On 19 September, two weeks after David Lammy went against the UK government’s long-standing position and shared their own assessment, the UN Commission of Inquiry on the Occupied Palestinian Territory found that genocide is being committed in Palestine. The Commission cited statements by Israel’s leaders, and the pattern of Israel’s military actions, as evidence of genocidal intent. The Commission said states must “employ all means reasonably available to them to prevent the commission of genocide in the Gaza Strip” and stop arms sales to Israel where there is reason to believe they’ll be used in genocide. On 29 September, delegates at the Labour Party conference voted to acknowledge and accept the UN’s conclusion that Israel is committing a genocide in Palestine and to demand comprehensive sanctions, including a full arms embargo, in line with its obligations under international law.

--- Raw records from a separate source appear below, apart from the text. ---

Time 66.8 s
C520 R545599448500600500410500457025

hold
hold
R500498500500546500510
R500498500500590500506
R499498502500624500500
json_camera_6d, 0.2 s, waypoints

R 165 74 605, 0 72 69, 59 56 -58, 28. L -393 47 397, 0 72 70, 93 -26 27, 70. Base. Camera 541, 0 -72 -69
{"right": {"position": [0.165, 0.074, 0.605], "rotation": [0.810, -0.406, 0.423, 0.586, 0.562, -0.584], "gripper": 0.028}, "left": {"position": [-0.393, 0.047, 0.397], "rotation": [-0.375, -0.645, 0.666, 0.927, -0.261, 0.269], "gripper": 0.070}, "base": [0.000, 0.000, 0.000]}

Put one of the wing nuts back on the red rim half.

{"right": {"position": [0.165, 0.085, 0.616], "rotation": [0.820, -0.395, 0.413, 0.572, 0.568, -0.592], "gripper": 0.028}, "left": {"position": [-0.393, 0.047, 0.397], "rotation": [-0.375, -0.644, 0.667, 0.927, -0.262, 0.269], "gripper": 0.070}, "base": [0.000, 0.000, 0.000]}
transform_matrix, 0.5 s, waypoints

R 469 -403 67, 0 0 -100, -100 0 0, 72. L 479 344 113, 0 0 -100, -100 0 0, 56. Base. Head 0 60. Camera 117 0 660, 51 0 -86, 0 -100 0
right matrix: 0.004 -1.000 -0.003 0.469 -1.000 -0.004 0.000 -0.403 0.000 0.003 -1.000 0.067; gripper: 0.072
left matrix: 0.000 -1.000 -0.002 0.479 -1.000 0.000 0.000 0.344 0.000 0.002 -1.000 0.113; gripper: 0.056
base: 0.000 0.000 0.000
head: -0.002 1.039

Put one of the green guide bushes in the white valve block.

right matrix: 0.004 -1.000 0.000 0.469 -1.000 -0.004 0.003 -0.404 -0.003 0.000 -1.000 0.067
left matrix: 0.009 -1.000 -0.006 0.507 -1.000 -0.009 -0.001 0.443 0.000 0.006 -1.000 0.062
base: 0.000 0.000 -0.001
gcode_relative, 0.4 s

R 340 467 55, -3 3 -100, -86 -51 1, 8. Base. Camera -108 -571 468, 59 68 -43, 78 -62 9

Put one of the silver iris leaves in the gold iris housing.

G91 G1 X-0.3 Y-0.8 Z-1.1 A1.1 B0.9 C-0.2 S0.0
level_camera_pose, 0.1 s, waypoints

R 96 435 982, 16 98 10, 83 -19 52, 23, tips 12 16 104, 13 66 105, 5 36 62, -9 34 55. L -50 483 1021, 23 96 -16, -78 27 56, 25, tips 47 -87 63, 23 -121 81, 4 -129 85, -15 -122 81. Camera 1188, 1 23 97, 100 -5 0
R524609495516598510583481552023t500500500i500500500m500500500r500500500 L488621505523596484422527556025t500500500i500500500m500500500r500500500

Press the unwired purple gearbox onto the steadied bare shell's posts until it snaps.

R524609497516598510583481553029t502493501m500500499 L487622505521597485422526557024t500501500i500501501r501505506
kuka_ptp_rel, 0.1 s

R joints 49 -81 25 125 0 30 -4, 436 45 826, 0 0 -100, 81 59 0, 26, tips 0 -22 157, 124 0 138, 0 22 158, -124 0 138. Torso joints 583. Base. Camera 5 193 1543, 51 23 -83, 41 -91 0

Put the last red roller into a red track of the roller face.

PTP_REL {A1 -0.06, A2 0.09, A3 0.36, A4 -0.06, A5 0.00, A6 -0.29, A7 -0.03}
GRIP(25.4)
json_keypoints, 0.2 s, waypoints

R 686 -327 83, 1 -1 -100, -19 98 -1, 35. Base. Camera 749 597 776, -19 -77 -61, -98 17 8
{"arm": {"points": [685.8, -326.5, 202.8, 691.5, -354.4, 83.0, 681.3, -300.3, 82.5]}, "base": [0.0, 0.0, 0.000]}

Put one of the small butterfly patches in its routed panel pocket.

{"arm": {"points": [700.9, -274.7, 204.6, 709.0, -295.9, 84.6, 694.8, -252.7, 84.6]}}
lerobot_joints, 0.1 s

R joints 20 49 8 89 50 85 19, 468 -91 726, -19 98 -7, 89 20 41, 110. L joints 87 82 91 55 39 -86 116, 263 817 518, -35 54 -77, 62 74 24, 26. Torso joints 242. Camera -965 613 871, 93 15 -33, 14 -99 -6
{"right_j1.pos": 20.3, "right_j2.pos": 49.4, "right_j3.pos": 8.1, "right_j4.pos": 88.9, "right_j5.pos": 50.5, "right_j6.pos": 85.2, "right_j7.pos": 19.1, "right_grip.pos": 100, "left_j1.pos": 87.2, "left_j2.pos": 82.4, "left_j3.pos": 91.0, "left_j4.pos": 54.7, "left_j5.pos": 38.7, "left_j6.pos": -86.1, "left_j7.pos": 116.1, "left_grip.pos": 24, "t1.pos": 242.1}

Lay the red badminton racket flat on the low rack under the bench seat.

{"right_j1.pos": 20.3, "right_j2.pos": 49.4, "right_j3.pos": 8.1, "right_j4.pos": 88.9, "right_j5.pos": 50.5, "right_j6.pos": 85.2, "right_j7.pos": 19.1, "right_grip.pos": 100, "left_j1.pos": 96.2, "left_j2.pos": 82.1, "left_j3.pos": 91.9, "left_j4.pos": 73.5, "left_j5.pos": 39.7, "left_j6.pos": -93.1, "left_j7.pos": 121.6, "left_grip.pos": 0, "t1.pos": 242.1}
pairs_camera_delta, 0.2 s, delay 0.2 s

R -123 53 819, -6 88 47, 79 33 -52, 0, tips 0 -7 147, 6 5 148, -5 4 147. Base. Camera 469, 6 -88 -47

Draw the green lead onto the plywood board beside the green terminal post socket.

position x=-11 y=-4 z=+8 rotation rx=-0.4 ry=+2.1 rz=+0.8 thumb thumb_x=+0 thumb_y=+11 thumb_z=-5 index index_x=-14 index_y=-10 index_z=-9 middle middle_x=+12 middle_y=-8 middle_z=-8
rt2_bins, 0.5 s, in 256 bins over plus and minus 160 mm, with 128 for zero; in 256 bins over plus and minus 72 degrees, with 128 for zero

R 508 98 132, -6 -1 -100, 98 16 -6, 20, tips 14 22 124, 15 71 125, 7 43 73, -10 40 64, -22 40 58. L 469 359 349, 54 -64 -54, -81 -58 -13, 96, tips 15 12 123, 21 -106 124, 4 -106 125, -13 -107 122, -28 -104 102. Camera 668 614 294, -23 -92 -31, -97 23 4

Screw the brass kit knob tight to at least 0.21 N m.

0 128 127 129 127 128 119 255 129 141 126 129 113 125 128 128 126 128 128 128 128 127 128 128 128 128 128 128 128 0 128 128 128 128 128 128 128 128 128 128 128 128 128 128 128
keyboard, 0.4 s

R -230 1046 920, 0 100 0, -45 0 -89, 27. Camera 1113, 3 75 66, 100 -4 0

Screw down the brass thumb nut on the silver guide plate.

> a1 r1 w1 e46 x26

Yet, as of 3 October 2025, the government continues to supply F-35 parts and give military support to Israel, which has now killed at least 66,000 people in Gaza, including more than 20,000 children, with thousands still buried under the rubble and unaccounted for. The UK government is now in a highly difficult position given that it is still not complying with its international obligations, or even in line with the wishes of its own party.
Whatever the outcome of the appeal hearing, the UK’s legal duties under the Genocide Convention and its own domestic law require an urgent end to all military cooperation with Israel, including the export of F-35 parts.
When we joined this case over two years ago, we could never have imagined the destruction, devastation and inhumanity that has been wrought on Gaza, in-part facilitated by military support and diplomatic cover from the UK government.
We welcome the UK governments long-overdue recognition of the State of Palestine, but it is an empty gesture if the genocide against the people of Palestine is not permanently stopped. We cautiously welcome news of a ceasefire, but we know that violence against the Palestinian people continues every day that Israel’s illegal occupation does. We stand firm in our fight to uphold the rule of law and hold states committing violations, accountable. We are proud to have worked alongside other leading human rights and civil society organisations, including the interveners in this case (Human Rights Watch, Amnesty International and Oxfam).